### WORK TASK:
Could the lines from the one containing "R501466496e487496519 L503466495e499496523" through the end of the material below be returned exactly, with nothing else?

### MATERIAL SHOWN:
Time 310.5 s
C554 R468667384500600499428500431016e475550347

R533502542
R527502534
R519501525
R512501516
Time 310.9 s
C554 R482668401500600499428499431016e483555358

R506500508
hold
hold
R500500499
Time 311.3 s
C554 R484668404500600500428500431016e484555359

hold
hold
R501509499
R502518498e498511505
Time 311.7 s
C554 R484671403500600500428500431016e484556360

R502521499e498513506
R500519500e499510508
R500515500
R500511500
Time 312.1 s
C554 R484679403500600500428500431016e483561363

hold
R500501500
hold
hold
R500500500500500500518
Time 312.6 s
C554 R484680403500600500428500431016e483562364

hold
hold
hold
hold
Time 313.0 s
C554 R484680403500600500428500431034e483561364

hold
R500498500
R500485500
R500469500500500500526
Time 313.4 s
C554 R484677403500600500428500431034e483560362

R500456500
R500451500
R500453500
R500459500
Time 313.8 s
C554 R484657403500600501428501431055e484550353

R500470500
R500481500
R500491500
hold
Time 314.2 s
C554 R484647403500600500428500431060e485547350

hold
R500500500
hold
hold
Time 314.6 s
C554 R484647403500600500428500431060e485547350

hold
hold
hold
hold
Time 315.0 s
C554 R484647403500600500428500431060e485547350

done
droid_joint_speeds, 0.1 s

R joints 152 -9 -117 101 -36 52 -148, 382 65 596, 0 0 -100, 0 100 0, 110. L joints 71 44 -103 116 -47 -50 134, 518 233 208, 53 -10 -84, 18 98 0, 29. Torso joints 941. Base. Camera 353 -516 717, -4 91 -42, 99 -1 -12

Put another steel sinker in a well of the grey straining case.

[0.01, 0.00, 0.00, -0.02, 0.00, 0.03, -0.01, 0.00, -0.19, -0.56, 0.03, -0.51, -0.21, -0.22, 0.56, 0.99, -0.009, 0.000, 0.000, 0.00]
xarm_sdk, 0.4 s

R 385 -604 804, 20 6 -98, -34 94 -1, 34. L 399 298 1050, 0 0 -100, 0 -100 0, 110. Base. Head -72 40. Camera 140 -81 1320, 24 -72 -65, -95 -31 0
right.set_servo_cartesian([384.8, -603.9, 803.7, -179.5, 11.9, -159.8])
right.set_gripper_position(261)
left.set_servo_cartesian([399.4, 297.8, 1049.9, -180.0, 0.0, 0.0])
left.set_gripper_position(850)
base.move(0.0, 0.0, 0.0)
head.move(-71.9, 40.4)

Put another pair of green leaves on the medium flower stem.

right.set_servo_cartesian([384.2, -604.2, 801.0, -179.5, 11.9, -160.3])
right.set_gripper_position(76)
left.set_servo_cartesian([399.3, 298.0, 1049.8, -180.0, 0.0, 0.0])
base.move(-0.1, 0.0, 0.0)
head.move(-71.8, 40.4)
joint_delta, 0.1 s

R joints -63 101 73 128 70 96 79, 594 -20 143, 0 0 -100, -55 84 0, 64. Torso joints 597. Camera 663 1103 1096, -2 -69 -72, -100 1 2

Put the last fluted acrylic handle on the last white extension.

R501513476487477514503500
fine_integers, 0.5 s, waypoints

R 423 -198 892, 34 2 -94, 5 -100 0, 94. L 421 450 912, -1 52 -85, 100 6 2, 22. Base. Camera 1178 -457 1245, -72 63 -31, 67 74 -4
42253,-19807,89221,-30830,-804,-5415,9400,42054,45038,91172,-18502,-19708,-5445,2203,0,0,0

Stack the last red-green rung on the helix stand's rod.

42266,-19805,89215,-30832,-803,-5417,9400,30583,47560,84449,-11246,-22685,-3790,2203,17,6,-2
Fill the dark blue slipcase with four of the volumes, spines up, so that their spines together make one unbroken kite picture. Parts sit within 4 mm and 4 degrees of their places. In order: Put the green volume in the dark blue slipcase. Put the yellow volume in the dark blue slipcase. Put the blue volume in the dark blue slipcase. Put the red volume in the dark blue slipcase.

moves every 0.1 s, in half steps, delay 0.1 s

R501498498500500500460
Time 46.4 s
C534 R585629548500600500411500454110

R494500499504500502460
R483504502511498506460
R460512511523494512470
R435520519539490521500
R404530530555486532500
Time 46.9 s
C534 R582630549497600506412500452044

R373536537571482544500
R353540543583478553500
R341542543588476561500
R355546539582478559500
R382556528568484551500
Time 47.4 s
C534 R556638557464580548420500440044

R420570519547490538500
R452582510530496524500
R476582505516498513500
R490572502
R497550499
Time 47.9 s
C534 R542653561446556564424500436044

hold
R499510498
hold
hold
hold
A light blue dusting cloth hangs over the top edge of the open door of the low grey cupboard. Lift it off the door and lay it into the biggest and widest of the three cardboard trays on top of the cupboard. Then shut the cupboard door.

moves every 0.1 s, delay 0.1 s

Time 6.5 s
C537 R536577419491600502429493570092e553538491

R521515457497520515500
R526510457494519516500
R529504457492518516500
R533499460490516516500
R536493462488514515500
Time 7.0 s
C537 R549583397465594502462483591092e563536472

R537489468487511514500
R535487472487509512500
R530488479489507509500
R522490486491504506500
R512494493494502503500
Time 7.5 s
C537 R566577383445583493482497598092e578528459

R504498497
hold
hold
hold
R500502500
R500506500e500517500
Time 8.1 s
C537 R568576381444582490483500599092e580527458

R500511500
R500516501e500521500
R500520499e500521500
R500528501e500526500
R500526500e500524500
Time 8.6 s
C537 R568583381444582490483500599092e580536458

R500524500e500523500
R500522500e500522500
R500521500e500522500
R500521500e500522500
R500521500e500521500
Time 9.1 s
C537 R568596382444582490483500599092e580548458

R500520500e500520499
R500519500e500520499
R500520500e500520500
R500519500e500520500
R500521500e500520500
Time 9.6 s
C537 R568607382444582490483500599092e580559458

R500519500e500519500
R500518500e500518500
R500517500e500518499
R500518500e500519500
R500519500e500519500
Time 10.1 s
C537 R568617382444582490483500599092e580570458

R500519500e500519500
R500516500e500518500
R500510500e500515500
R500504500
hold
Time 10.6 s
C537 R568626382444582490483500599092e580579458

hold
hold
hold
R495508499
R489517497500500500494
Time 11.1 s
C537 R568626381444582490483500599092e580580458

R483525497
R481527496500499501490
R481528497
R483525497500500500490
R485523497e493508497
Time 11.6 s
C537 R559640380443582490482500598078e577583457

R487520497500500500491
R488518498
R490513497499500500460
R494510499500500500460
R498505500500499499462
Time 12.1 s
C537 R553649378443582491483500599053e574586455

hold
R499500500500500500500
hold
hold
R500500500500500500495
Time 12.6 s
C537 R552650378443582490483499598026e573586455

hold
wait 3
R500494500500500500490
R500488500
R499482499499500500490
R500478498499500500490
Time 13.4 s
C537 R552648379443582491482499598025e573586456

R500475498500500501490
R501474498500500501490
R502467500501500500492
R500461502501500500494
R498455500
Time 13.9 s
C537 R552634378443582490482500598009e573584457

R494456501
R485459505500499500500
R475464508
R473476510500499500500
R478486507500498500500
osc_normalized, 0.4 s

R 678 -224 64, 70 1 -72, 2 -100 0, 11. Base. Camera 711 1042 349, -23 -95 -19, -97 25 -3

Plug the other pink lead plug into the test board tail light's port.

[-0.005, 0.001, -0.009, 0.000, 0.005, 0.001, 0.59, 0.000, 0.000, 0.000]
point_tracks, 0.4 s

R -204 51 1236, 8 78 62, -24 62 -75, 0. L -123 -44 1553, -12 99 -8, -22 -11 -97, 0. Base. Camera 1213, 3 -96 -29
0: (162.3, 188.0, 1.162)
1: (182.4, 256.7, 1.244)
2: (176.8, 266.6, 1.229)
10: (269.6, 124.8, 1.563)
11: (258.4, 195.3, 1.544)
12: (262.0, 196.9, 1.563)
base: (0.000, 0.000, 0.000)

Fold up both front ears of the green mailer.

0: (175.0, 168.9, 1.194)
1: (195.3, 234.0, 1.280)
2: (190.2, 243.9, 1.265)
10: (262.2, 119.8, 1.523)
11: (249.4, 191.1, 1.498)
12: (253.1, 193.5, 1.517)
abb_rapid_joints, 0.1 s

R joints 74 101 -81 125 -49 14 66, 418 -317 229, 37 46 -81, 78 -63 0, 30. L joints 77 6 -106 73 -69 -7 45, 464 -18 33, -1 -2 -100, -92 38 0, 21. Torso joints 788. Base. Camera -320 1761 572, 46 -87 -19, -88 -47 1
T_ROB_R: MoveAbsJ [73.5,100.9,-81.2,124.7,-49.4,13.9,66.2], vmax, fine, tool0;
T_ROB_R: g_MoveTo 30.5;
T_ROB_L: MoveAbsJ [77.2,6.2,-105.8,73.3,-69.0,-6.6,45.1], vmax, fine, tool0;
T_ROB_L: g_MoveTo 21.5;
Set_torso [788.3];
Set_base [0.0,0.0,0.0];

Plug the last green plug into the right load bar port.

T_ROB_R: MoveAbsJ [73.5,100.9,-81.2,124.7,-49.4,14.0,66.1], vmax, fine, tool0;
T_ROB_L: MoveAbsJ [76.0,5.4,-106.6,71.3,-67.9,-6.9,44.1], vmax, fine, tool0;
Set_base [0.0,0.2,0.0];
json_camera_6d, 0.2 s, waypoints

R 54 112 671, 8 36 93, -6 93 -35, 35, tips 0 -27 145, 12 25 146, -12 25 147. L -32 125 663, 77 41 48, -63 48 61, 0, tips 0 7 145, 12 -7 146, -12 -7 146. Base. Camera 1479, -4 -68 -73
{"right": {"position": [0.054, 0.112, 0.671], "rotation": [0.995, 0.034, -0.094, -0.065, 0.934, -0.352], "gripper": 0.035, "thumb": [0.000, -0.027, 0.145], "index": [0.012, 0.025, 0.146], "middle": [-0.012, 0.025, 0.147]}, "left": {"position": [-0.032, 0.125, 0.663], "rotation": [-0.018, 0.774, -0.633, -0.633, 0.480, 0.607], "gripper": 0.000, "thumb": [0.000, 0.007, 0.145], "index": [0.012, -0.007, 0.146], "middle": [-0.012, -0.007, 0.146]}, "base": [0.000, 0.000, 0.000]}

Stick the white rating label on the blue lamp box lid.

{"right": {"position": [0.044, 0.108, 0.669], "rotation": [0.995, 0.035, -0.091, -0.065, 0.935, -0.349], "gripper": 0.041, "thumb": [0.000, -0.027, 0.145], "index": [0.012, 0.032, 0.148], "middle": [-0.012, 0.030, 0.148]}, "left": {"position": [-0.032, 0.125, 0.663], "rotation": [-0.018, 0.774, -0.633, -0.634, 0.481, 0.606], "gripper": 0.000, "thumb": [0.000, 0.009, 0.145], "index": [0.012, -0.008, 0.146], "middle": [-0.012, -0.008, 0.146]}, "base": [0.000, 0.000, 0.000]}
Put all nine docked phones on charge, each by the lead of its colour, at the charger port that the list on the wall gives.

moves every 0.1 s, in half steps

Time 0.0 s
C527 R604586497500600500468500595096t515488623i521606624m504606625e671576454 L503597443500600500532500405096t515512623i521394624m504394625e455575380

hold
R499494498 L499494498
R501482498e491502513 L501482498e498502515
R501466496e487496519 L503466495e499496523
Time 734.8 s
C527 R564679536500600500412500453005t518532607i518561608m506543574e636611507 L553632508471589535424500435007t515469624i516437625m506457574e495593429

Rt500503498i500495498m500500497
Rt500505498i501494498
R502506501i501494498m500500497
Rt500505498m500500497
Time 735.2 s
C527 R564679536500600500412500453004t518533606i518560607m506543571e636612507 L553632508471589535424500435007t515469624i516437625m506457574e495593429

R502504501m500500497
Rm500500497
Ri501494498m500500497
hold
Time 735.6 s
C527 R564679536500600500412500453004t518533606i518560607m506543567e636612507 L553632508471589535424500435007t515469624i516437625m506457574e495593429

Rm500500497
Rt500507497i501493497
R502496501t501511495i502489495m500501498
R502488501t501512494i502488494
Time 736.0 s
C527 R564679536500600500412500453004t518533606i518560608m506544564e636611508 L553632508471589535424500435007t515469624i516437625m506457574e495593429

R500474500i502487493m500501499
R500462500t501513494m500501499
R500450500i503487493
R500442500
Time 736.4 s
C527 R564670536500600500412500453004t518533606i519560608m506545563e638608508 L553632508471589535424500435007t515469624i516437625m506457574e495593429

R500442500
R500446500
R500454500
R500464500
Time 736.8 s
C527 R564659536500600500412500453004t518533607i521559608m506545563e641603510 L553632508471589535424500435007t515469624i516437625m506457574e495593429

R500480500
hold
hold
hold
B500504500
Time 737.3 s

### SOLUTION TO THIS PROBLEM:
R501466496e487496519 L503466495e499496523
Time 734.8 s
C527 R564679536500600500412500453005t518532607i518561608m506543574e636611507 L553632508471589535424500435007t515469624i516437625m506457574e495593429

Rt500503498i500495498m500500497
Rt500505498i501494498
R502506501i501494498m500500497
Rt500505498m500500497
Time 735.2 s
C527 R564679536500600500412500453004t518533606i518560607m506543571e636612507 L553632508471589535424500435007t515469624i516437625m506457574e495593429

R502504501m500500497
Rm500500497
Ri501494498m500500497
hold
Time 735.6 s
C527 R564679536500600500412500453004t518533606i518560607m506543567e636612507 L553632508471589535424500435007t515469624i516437625m506457574e495593429

Rm500500497
Rt500507497i501493497
R502496501t501511495i502489495m500501498
R502488501t501512494i502488494
Time 736.0 s
C527 R564679536500600500412500453004t518533606i518560608m506544564e636611508 L553632508471589535424500435007t515469624i516437625m506457574e495593429

R500474500i502487493m500501499
R500462500t501513494m500501499
R500450500i503487493
R500442500
Time 736.4 s
C527 R564670536500600500412500453004t518533606i519560608m506545563e638608508 L553632508471589535424500435007t515469624i516437625m506457574e495593429

R500442500
R500446500
R500454500
R500464500
Time 736.8 s
C527 R564659536500600500412500453004t518533607i521559608m506545563e641603510 L553632508471589535424500435007t515469624i516437625m506457574e495593429

R500480500
hold
hold
hold
B500504500
Time 737.3 s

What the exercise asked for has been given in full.